Now Solow goes on to state something interesting about Goldman:
Take an extreme example. I have read that a firm such as Goldman Sachs has made very large profits from having devised ways to spot and carry out favorable transactions minutes or even seconds before the next most clever competitor can make a move. Deep pockets in a large market can make a lot of money out of tiny advantages. (Of course, if you have any such advantage the temptation is irresistible to borrow a lot of money to enlarge your bets and your profits. Leverage is good for you, until it isn’t. It is not so good for the system.) A lot of high-class intellectual effort naturally goes into trying to invent ways to find those tiny advantages a few seconds before anyone else.
Now ask yourself: can it make any serious difference to the real economy whether one of those profitable anomalies is discovered now or a half-minute from now? It can be enormously profitable to the financial services industry, but that may represent just a transfer of wealth from one person or group to another.

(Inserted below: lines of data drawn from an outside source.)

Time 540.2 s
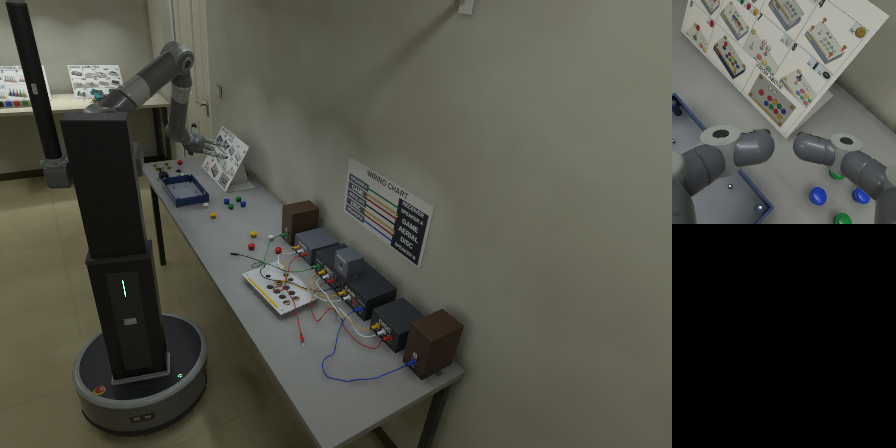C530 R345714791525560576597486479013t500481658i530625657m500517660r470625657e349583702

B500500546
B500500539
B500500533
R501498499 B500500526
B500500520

It remains hard to believe that it all adds anything much to the efficiency with which the real economy generates and improves our standard of living.
Yes, Goldman has developed an interesting money making machine. It is a fact that stocks can be "sticky" in the short term. The very short term, milliseconds. Thus if you can be in the unique position of having the ability to buy and sell as a buyer and seller, then by seeing short term trends you can buy at the beginning of an up tick and sell at the beginning of a down tick. Small gains, but if you are Goldman you have zero transaction costs. Further if you have fiber between the exchanges, with delays equal to the speed of light for the minimal distances involved, you can do this before anyone else.

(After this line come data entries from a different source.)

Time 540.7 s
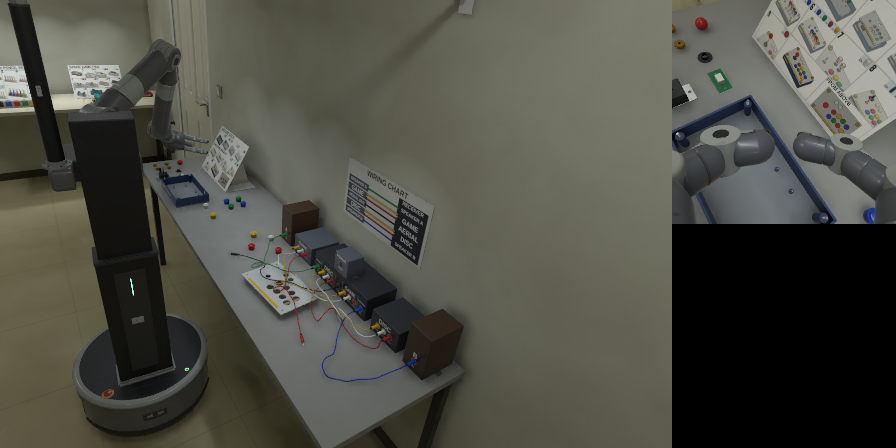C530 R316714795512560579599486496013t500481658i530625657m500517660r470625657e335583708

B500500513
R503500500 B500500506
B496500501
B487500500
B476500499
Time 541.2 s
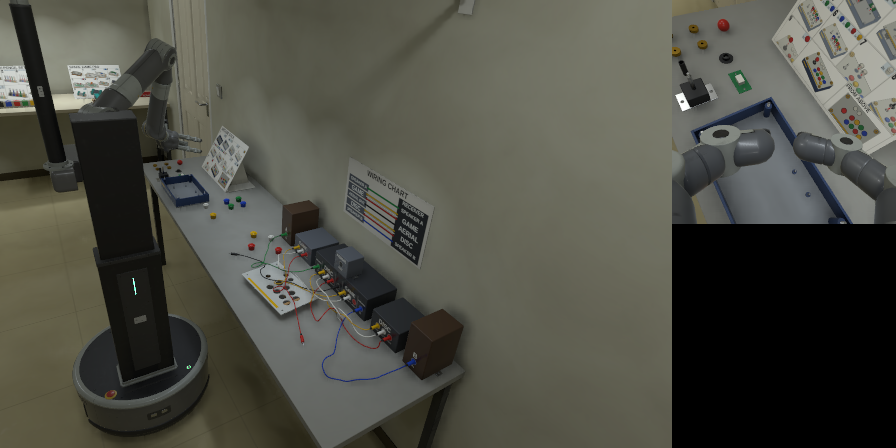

You have a unique position to make money at de minimis risk. Further if you get "free money" from the FED you can make billions, which they did. That is the point that Solow seems to be getting at. Second is that even though this is legal it does not create economic value, it is in effect a "tax" on all the poor schlubs who think they are pari passu in the market. In effect the Government has given Goldman a pure profit stream in return for pumping up the market.
The devil is in the details and perhaps economists need to get down a layer or two and explain how this works. The folks at Zero Hedge seem to be at that level and are always a few yards ahead of others in understanding this. We need to have the economists and those who tell their tales to get at the same level.